浄水技術や管路技術の研究では、厚生労働省の厚生労働科学研究費補助金及び研究参加企業からの分担金による共同研究プロジェクトをはじめ、その成果を基として各種マニュアルの策定などを行っています。
浄水技術の分野では、産官学の協力の下、「膜利用型新浄水システム開発研究(MAC21計画)」から平成27年3月に終了した「しなやかな浄水システムの構築に関する研究(J-Step共同研究)」まで7回の共同研究プロジェクトを実施してきました。平成26年度からは3ヶ年計画で、「地表水を対象とした浄水処理の濁度管理技術を補完する紫外線処理の適用に関する研究」、平成27年10月から3ヶ年計画で「変化に対応した浄水技術の構築に関する研究(A-Batons)」について研究を進めています。
厚生労働科学研究補助金による研究(H23〜25)では、中小規模事業体が導入しやすく有効な浄水処理の改善・強化方策について検討し、「高濁度原水への対応の手引き」を作成しました。J-Stepプロジェクト(H24〜26)では「水道における省電力ハンドブック」、「災害発生時の応急給水事例集」、「膜ろ過施設導入ガイドライン」や「高分子凝集剤使用ガイドライン」を作成しました。
今後は、得られた技術の普及と共に、水源の悪化、施設の老朽化、技術者の不足などの水道事業体が直面する課題の解決に向け、さらなる水道技術の発展に努めていきます。
J-Stepプロジェクト参加メンバー
管路技術の分野では、産官学による共同研究プロジェクトを実施しています。
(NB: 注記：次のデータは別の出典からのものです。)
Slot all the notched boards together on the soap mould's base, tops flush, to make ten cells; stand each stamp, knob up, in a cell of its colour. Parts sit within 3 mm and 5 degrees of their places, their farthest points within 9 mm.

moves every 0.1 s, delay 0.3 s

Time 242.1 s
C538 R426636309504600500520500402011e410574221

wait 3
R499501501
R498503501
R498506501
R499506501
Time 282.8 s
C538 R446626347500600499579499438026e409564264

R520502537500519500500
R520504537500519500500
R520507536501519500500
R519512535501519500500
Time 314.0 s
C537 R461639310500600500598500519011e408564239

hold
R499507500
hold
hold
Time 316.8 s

Epochプロジェクト(H14〜H16)では「管内濁質原因や挙動」、New Epochプロジェクト(H17〜H19) では「管路の機能診断、老朽度診断技術」、e-Pipeプロジェクト(H20〜H22)では「機能劣化予測」・「ハザードマップ」・「水道事業のPR」等、様々な管路技術に関する研究に取り組んできました。Pipe Starsプロジェクト(H23〜H25)では、管路の維持管理に関する研究と管路の最新技術に関する研究に取り組み、「予防保全型維持管理の重要性評価手法」を提案し、「管路維持管理マニュアル作成の手引き」を作成しました。また「水道の未来予想図」を取りまとめ、「水道管路の再構築読本」を作成しました。さらには、地震による管路被害予測の確立に向けた研究なども行っています。
水道関連技術の研究開発や技術支援だけでなく、国内外の水道事業の現状調査や統計分析等も行っています。
例えば水道事業運営の多様化に伴い、民間活力の活用や水道業務改善に関する様々な取り組みを行っています。上下水道サービス業務に係わる国際規格(ISO/TC224)や国内規格(水道事業ガイドライン)の策定、資格制度(水道施設管理技士制度)の創設、全国水道事業体の業務指標(PI)の統計調査と普及促進、効果的活用方法の検討、PI等を用いた水道事業の現状分析を行うツールの作成などに携わってきました。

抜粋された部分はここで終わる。